Returns a Token vector, which lets you decode function arguments dynamically without knowing the return type.

pub fn decode_input<D: Detokenize, T: AsRef<[u8]>>( &self, bytes: T ) -> Result<D, AbiError>

Decodes the provided ABI encoded input bytes

pub fn decode_output_with_selector<D: Detokenize, T: AsRef<[u8]>>( &self, signature: Selector, bytes: T ) -> Result<D, AbiError>

Decode the provided ABI encoded bytes as the output of the provided function selector

pub fn decode_output_with_selector_raw<T: AsRef<[u8]>>( &self, signature: Selector, bytes: T ) -> Result<Vec<Token>, AbiError>

Decodes the provided ABI encoded bytes with the selected function selector

Returns a Token vector, which lets you decode function arguments dynamically without knowing the return type.

pub fn abi(&self) -> &Abi

Returns a reference to the contract’s ABI

Trait Implementations

impl<B, M> Clone for ContractInstance<B, M>

where B: Clone + Borrow<M>,

fn clone(&self) -> Self

Returns a copy of the value.

fn clone_from(&mut self, source: &Self)

Performs copy-assignment from source.

impl<B: Debug, M: Debug> Debug for ContractInstance<B, M>

fn fmt(&self, f: &mut Formatter<'_>) -> Result

Formats the value using the given formatter.

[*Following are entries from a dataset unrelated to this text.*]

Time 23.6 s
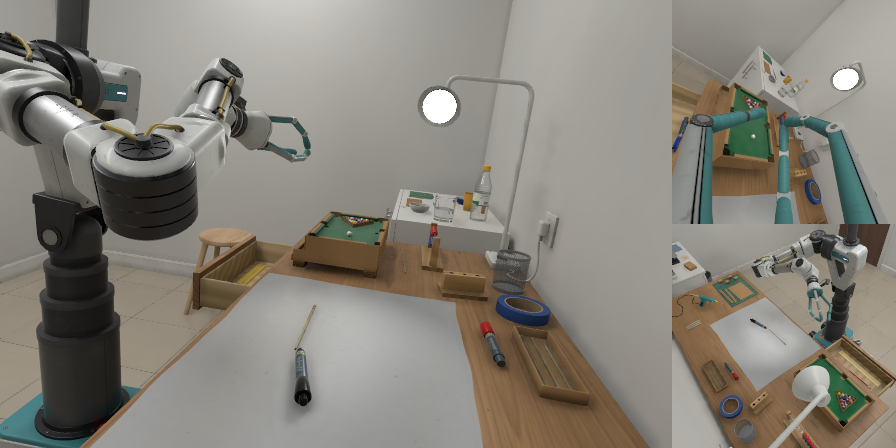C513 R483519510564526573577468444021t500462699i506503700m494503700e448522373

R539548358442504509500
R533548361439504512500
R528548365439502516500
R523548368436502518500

impl<B, M> Deref for ContractInstance<B, M>

where B: Borrow<M>,

type Target = BaseContract

The resulting type after dereferencing.

fn deref(&self) -> &Self::Target

Dereferences the value.

impl<M: Middleware> From<ContractInstance<Arc<M>, M>> for Multicall3<M>

Available on crate feature abigen only.

fn from(contract: Contract<M>) -> Self

Converts to this type from the input type.